Turut hadir dan menjadi narasumber utama pada kegiatan tersebut adalah Adyatama Kepariwisataan dan Ekonomi Kreatif Kementerian Pariwisata Rita Fariza Hanividya. Dalam paparannya, ia menekankan pentingnya mengintegrasikan prinsip ekonomi sirkular dalam pengelolaan pariwisata.


"Pariwisata sirkular bukan hanya tentang mengurangi dampak lingkungan, tetapi juga tentang menciptakan siklus ekonomi yang menguntungkan semua pihak, mulai dari pelaku usaha hingga masyarakat lokal," jelas Rita Fariza Hanividya.

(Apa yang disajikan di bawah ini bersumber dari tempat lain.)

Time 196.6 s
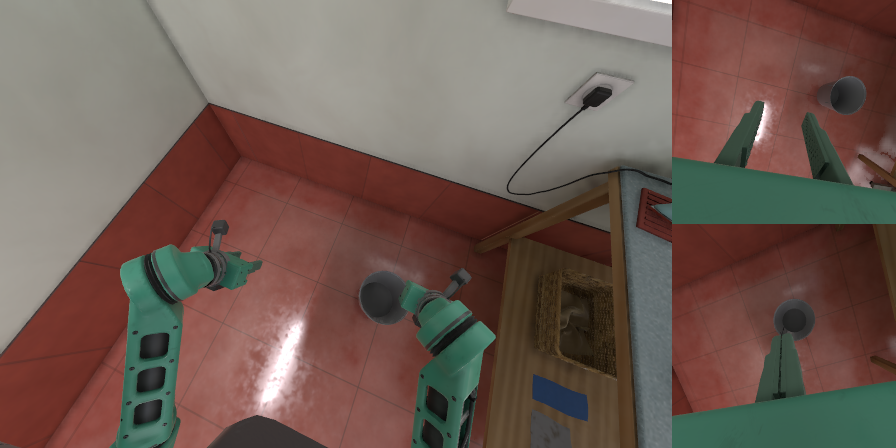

Selain itu, Anggota Komisi VII DPR RI Iman Adinugraha juga turut mendukung dan menghadiri kegiatan pelatihan ini. Sebagai perwakilan rakyat dari daerah pemilihan Sukabumi, ia menyampaikan bahwa program semacam ini akan menjadi dorongan besar bagi perkembangan pariwisata daerah. "Kita akan terus mendorong dan mendukung setiap langkah yang bertujuan untuk meningkatkan kualitas pariwisata Sukabumi dan memberikan manfaat nyata bagi masyarakat," ucap Iman Adinugraha.

 

Pelatihan dengan tema "Mengurangi, Menggunakan Kembali, dan Menghasilkan" menyajikan materi tentang pengelolaan sumber daya yang optimal, pemanfaatan limbah menjadi produk bernilai tambah, serta penerapan prinsip ramah lingkungan di berbagai sektor pariwisata. Peserta pelatihan terdiri dari pengelola akomodasi, pengusaha usaha wisata, dan perwakilan komunitas lokal dari berbagai wilayah di Kabupaten Sukabumi.

 

Setelah pelatihan, Dinas Pariwisata Kabupaten Sukabumi berencana untuk mengimplementasikan hasil kegiatan ini dengan mengembangkan beberapa destinasi unggulan berbasis pariwisata sirkular, antara lain kawasan Ciletuh-Palabuhanratu UNESCO Global Geopark dan beberapa pantai ikonik di daerah. Selain itu, juga akan dilakukan kerja sama dengan pihak transportasi untuk mendukung paket wisata berkelanjutan melalui program West Java Traincation.

 

"Kita berharap melalui pelatihan ini, Sukabumi dapat menjadi contoh destinasi pariwisata sirkular yang sukses di Jawa Barat. Dengan dukungan Pemerintah Pusat dan kerja sama semua pihak, kita yakin dapat mewujudkan pariwisata yang berkualitas, lestari, dan memberdayakan masyarakat, menuju Sukabumi yang Mubarokah", tutup Ali Iskandar.